И тут они услышали щелчок.

5

Написав ответное эсэмэс, Румина решила попробовать сама пробраться через двери, воспользовавшись диалогом отца с матерью. Что её удивляло, так это то, что никто из её старших не обращал внимание ни на удары по двери, ни на звонки, точно они были глухими.

Приоткрыв дверцу, она тихонько – сначала одной ножкой, потом другой – выбралась на пол и приблизилась к комнатной двери. Двигать комод на место она не решалась. Румина обернулась, устремив взгляд на лоджию, и на секунду задумалась о том, можно ли вылезти и спуститься, но трезвая мысль, что она живёт на девятом этаже, убедила в обратном.

Румина вернулась к своему первому желанию – послушать, что там происходит, убедиться, что с мамой всё в порядке. Слёзы продолжали тоненьким ручейком проливаться из её глаз, руки тряслись от страха, можно сказать, даже приобрели слегка бледный оттенок. А сердце колотилось так, словно она пережила самый бешеный и самый высокий прыжок головой вниз в бурлящую реку – естественно, используя канатные тросы. Тот ещё адреналин.

Девушка приложила ухо к двери, и её глаза начали округляться, постепенно становясь размером с нашу планету. Румина не могла поверить в то, что сейчас слышит, при этом понимая, что вера в этой ситуации не имеет значения. Встряхнув голову, пошлёпав себя по щекам, как бы приводя себя в порядок, она приложила ухо ещё раз. Может быть, ей послышалось, и… она была не права. Её отец действительно съехал с катушек, и похоже, что и мать… раз она в таком спокойном тоне выясняет отношения…

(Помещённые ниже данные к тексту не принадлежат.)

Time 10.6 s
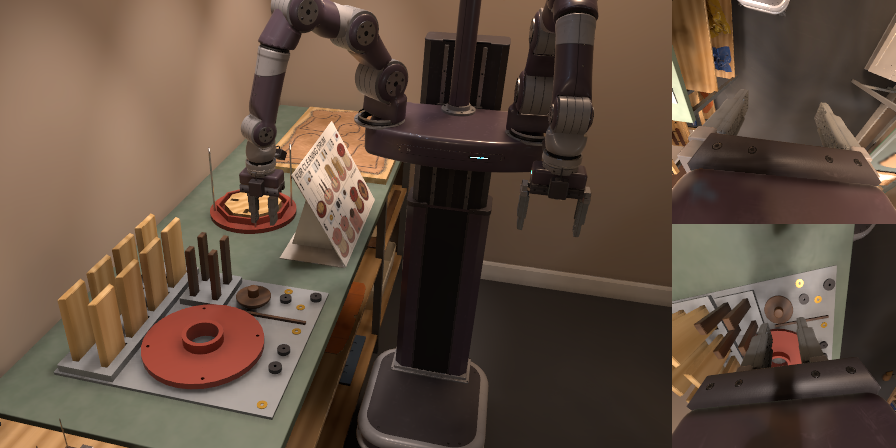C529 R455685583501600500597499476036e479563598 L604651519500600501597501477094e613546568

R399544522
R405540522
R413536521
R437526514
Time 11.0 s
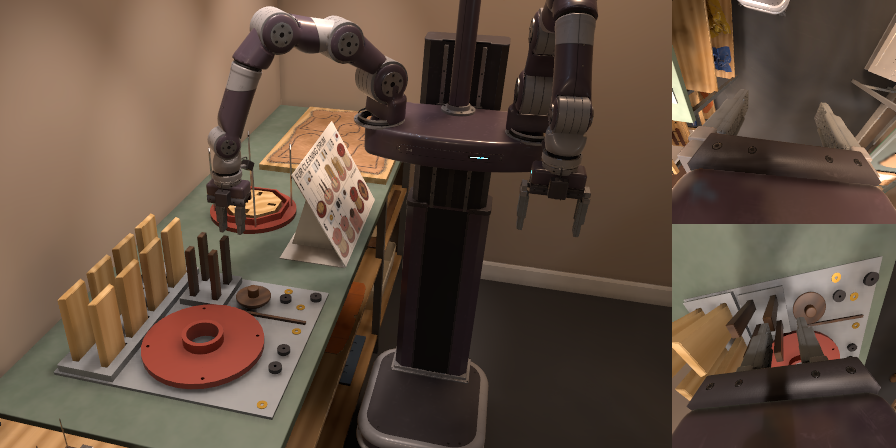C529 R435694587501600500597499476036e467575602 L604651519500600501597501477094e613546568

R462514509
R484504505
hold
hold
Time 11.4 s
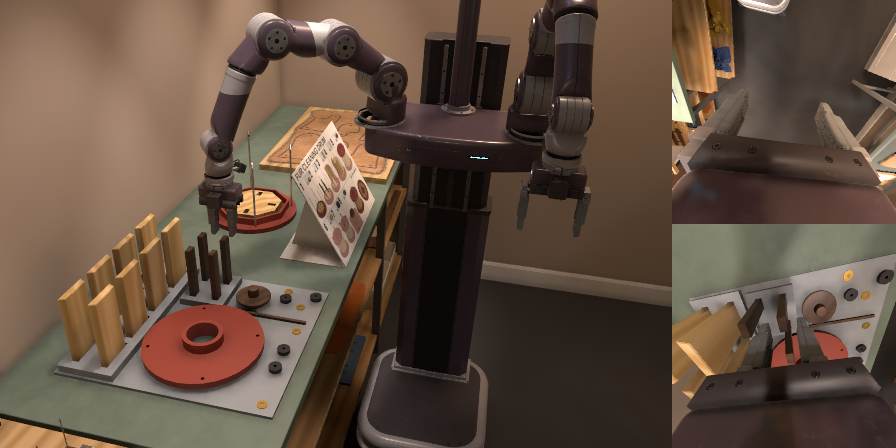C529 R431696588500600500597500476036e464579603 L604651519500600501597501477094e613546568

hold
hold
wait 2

Голоса родителей отдалялись, но не становились тише. Она поняла, что они уходят, когда громко стукнула дверь в самую дальнюю комнату – в ванную. Воспользовавшись этим моментом, они тихонько сдвинула с места комод (повезло, что он на колёсиках, подумала она) и приоткрыла дверь.

Бинго!

Никто не обратил на неё внимания, и она проворно добежала до прихожей. Ей снова повезло, ключ от первой входной двери был вставлен в замочную скважину, и этот момент заставил её улыбнуться – впервые за весь этот чёртов вечер. Ключ не заело, и Румина с лёгкостью открыла дверь, её руки потянулись ко второй, металлической. К двери, которая впервые за всё время проживания в этой квартире стала её спасением. Но тут раздался грубый мужской крик:

– Ах ты дрянь!

Женский короткий писк, похожий на «ах». Затем последовал громкий удар, что-то посыпалось с треском.

6

Услышав щелчок, Паша резко вскочил на ноги, оставив биту в одной руке, а другой схватился за дверную ручку. Саша бросил в карман телефон, зашел с правой стороны от друга, встал ближе к первым ступенькам, чтобы им было удобно вместе заскочить внутрь. Но его остановил растерянный взгляд Паши. В чём проблема, спрашивать не пришлось, так как он понял, что дверь не откроется. Щёлкнул замок во второй двери.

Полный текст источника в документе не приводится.